An Overview of the Publications Themselves
Before the flood of polemics and controversial works appeared in the Strasbourg press in late 1520, Strasbourg readers would have found almost exclusively pastoral and devotional works by Luther available from the local press.[5] In 1519 one sermon on marriage appeared. Two other sermons, one on Christ's passion, perhaps in two editions, and the other on prayer and processions in Holy Week, appeared either in late 1519 or 1520.[6] In the same year there appeared an edition of Luther's The Seven Penitential Psalms, originally published in Wittenberg in 1517, and the German Theology , a devotional treatise for which Luther had supplied a preface. Only one work, his Explanation of Several Articles Attributed to Him by His Opponents ,[7] dealt in any detail with the controversy in which Luther was entangled, and that in a very restrained fashion.

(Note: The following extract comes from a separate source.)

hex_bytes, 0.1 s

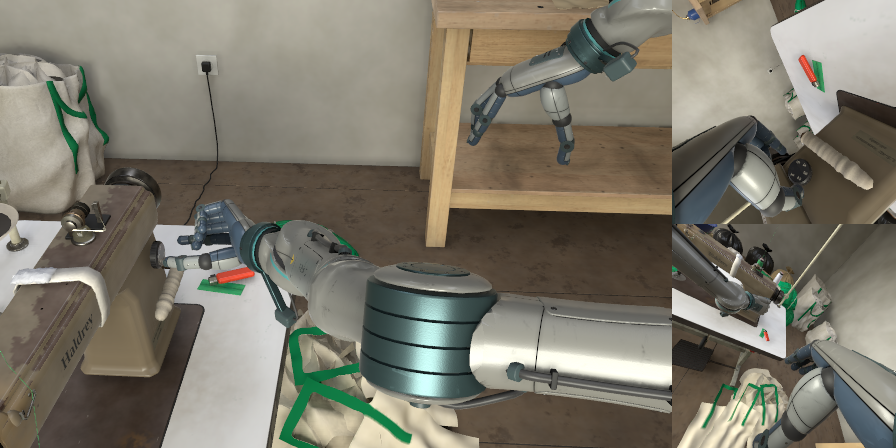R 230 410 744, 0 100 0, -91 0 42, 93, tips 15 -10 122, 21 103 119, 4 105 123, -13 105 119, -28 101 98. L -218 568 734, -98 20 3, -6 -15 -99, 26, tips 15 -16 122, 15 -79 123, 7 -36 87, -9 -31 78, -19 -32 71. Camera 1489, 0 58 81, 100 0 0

In 1520 there appeared eleven sermons (or nine, if two are dated to 1519)[8] and one sermon collection that included a few other treatises, some with mild polemical content.[9] This collection, first published in Basel in May 1520 and reprinted in Strasbourg in October 1520, duplicated several of the sermons that were also published individually.[10] There also appeared four devotional treatises (and perhaps several that I have classified under polemics could equally count as devotional treatises): another edition of the German Theology , two different treatises on confession, and a brief exposition of the Lord's Prayer.[11] Finally there were between nine and twelve treatises dealing with the controversy between Luther and the old faith,[12] some of which could also be classified as devotional works with mild polemical content (for example, On the Freedom of a Christian , which appeared in one or two editions,[13] and Doctor Martin Luther's Appeal or Petition to a Free Christian Council ,[14] which appeared in two editions). On the Papacy at Rome, Against the Highly Famous Romanist in Leipzig appeared after 26 June 1520.[15]To the Christian Nobility of the German Nation appeared after 18 August 1520 in two to four editions.[16]On the Babylonian Captivity of the Church appeared in two or three editions, sometime after 6 October 1520.[17] Only one of these polemics, Doctor Martin Luther's Answer to the Notice Issued Under the Seal of the Official at Stolpen ,[18] may have appeared before mid-year.[19] The rest appeared well after mid-year (since the terminus a quo given is the original publication date in Wittenberg), and five or six in the last quarter of the year. So the
vernacular writings published in the Strasbourg press through the first half of 1520 were overwhelmingly devotional and pastoral. This alone is likely to have profoundly shaped Strasbourgeois's first impression of Martin Luther and his ideas.
To whom were these treatises addressed? Clearly, the laity. What was their message? That one should humbly rely on God's promise of forgiveness rather than on one's own allegedly meritorious works. Why may this message have appealed to its lay readers and hearers? Because the message explicitly dignified the spiritual status of the laity at the expense of clerical claims and prerogatives.